Entendí finalmente que nunca mi mente a los diez años habría logrado entender tanto daño. Tanto daño a mí, a mis tres hermanas, a mi madre, a mi familia, al país, que me parece no ha reaccionado todavía. Una mentira y miles más. ¿Cuántos más hay como nosotros? Y el Gobierno sigue escondiendo, sigue tapando, sigue agrediéndonos.
Volví a Colombia y estuve tres años por cuestiones laborales, pero también buscando reintegrarme a ese país de mi padre que debe también ser el mío. No lo aguanté.
El caso lo llevamos a una corte internacional y sólo ahí nos dieron apoyo, nos escucharon y respaldaron en este dolor. Absurdo sentirse reconfortado porque confirmen que nos han hecho daño, que nos han destrozado la vida, que nos han desbaratado la familia y que nos han dejado sin suelo. La Corte Interamericana de Derechos Humanos condenó a Colombia por los actos en contra del derecho a la vida de mi padre y a su integridad, al igual que la de otros civiles dentro del Palacio de Justicia.
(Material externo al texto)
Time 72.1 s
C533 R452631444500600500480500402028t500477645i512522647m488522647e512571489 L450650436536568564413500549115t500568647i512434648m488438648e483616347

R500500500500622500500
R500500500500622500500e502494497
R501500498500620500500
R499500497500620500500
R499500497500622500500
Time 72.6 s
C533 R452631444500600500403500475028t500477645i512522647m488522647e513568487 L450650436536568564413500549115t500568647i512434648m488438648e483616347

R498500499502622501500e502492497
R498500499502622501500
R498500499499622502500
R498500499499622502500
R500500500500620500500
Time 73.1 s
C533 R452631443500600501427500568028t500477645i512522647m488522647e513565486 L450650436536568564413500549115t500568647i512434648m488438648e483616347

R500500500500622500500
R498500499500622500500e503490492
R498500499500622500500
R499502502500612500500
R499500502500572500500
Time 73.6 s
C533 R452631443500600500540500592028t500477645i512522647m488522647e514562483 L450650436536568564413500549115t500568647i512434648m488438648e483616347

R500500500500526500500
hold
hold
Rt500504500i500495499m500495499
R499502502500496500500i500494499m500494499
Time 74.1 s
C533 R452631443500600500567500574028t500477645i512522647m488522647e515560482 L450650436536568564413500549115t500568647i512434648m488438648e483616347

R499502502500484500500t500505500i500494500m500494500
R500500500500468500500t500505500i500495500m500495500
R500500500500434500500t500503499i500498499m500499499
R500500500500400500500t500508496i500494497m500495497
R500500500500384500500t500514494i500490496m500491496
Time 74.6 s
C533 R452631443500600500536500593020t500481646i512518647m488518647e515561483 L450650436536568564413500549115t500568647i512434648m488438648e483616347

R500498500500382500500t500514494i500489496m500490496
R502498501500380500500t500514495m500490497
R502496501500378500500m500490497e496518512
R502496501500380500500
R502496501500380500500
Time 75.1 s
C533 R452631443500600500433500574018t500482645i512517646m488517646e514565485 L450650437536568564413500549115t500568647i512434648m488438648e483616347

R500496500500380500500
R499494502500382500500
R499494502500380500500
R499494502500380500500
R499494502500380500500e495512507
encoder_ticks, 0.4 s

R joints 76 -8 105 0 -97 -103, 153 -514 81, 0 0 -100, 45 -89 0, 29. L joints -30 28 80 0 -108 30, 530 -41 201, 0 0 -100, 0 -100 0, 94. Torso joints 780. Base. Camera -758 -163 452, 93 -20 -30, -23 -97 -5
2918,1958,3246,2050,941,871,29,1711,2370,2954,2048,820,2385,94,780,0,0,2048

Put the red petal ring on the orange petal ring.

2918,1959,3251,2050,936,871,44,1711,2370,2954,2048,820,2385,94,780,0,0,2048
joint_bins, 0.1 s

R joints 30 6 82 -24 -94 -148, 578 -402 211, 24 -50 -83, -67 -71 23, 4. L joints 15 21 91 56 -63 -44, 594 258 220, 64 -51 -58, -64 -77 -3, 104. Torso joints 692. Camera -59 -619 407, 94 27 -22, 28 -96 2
La Corte dictaminó una serie de reparaciones simbólicas, entre ellas un acto de reconocimiento de la responsabilidad de agentes del Estado por estos hechos. Siempre sentí que algo impuesto sería difícil de sentir auténtico, pero dejamos la puerta abierta y la responsabilidad de pedir perdón a las víctimas estaba en manos de la autoridad máxima del Estado. Sin rencor, sin presión, sólo esperando un diálogo y un reconocimiento de su responsabilidad que no han querido asumir.
Irónicamente, hemos sido las víctimas las que hemos estirado la mano y dado pie para entablar un acto de perdón. Varios meses hemos esperado y esperado; como siempre ha sido desde que asesinaron a mi padre. Esperábamos confirmación sobre la realización del acto, presidido por Santos, este 6 de noviembre, que se cumplen 30 años del holocausto a la justicia colombiana. La respuesta siempre ha sido “mañana contestamos”. A dos semanas aún no han contestado porque el Gobierno no busca reparar a las víctimas, porque el Gobierno no quiere reconocer la verdad, porque ya es difícil de creer.